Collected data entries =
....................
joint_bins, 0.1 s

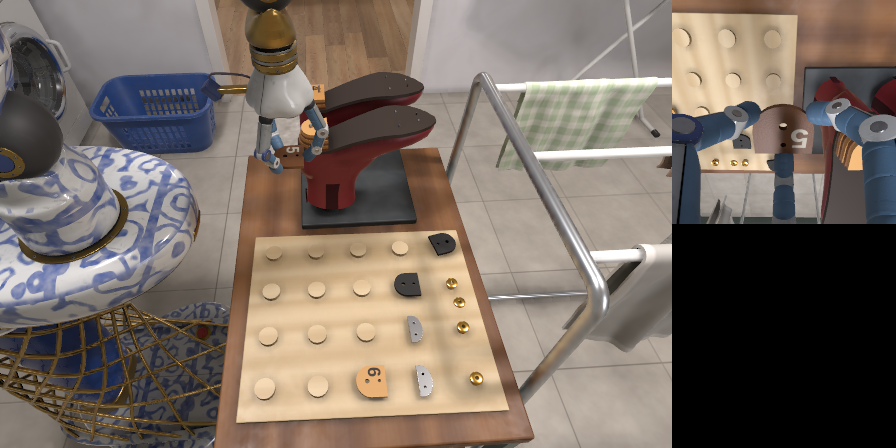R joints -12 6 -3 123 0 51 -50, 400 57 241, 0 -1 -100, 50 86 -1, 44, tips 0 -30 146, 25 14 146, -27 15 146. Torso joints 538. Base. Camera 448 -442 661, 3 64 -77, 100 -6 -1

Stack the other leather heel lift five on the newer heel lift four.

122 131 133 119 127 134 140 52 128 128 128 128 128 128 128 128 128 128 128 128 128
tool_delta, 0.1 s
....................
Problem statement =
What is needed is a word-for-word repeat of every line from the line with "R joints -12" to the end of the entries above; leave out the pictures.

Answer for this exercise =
R joints -12 6 -3 123 0 51 -50, 400 57 241, 0 -1 -100, 50 86 -1, 44, tips 0 -30 146, 25 14 146, -27 15 146. Torso joints 538. Base. Camera 448 -442 661, 3 64 -77, 100 -6 -1

Stack the other leather heel lift five on the newer heel lift four.

122 131 133 119 127 134 140 52 128 128 128 128 128 128 128 128 128 128 128 128 128
tool_delta, 0.1 s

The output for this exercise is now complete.